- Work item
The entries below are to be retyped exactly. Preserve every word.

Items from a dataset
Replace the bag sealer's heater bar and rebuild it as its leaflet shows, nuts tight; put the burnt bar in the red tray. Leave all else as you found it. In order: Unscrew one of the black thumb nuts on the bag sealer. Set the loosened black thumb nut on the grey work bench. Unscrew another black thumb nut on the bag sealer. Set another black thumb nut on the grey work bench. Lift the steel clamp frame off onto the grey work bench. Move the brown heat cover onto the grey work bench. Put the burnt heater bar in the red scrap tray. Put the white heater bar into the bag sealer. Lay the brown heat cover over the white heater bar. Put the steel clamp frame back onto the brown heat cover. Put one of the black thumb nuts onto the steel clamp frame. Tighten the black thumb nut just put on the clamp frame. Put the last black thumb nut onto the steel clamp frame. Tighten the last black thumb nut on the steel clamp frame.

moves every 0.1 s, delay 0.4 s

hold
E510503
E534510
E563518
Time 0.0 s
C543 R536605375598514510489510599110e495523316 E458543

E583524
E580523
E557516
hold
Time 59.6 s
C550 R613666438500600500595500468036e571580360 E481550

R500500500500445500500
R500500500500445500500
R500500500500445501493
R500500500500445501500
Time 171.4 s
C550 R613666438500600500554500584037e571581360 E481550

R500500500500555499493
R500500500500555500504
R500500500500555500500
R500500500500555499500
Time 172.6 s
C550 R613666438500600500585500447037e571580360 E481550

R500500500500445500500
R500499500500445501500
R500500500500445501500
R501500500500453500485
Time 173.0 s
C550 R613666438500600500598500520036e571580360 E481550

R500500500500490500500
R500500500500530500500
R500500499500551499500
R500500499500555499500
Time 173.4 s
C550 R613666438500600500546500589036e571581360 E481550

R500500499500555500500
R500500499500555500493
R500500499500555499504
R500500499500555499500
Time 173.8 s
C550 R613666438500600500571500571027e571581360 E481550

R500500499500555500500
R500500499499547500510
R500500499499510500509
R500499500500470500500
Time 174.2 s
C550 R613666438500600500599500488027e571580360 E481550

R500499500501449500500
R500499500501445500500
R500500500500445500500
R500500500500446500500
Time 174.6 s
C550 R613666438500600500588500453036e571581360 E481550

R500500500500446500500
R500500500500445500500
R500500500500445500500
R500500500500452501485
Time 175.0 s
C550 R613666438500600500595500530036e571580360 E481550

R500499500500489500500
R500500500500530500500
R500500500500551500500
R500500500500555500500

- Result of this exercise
Replace the bag sealer's heater bar and rebuild it as its leaflet shows, nuts tight; put the burnt bar in the red tray. Leave all else as you found it. In order: Unscrew one of the black thumb nuts on the bag sealer. Set the loosened black thumb nut on the grey work bench. Unscrew another black thumb nut on the bag sealer. Set another black thumb nut on the grey work bench. Lift the steel clamp frame off onto the grey work bench. Move the brown heat cover onto the grey work bench. Put the burnt heater bar in the red scrap tray. Put the white heater bar into the bag sealer. Lay the brown heat cover over the white heater bar. Put the steel clamp frame back onto the brown heat cover. Put one of the black thumb nuts onto the steel clamp frame. Tighten the black thumb nut just put on the clamp frame. Put the last black thumb nut onto the steel clamp frame. Tighten the last black thumb nut on the steel clamp frame.

moves every 0.1 s, delay 0.4 s

hold
E510503
E534510
E563518
Time 0.0 s
C543 R536605375598514510489510599110e495523316 E458543

E583524
E580523
E557516
hold
Time 59.6 s
C550 R613666438500600500595500468036e571580360 E481550

R500500500500445500500
R500500500500445500500
R500500500500445501493
R500500500500445501500
Time 171.4 s
C550 R613666438500600500554500584037e571581360 E481550

R500500500500555499493
R500500500500555500504
R500500500500555500500
R500500500500555499500
Time 172.6 s
C550 R613666438500600500585500447037e571580360 E481550

R500500500500445500500
R500499500500445501500
R500500500500445501500
R501500500500453500485
Time 173.0 s
C550 R613666438500600500598500520036e571580360 E481550

R500500500500490500500
R500500500500530500500
R500500499500551499500
R500500499500555499500
Time 173.4 s
C550 R613666438500600500546500589036e571581360 E481550

R500500499500555500500
R500500499500555500493
R500500499500555499504
R500500499500555499500
Time 173.8 s
C550 R613666438500600500571500571027e571581360 E481550

R500500499500555500500
R500500499499547500510
R500500499499510500509
R500499500500470500500
Time 174.2 s
C550 R613666438500600500599500488027e571580360 E481550

R500499500501449500500
R500499500501445500500
R500500500500445500500
R500500500500446500500
Time 174.6 s
C550 R613666438500600500588500453036e571581360 E481550

R500500500500446500500
R500500500500445500500
R500500500500445500500
R500500500500452501485
Time 175.0 s
C550 R613666438500600500595500530036e571580360 E481550

R500499500500489500500
R500500500500530500500
R500500500500551500500
R500500500500555500500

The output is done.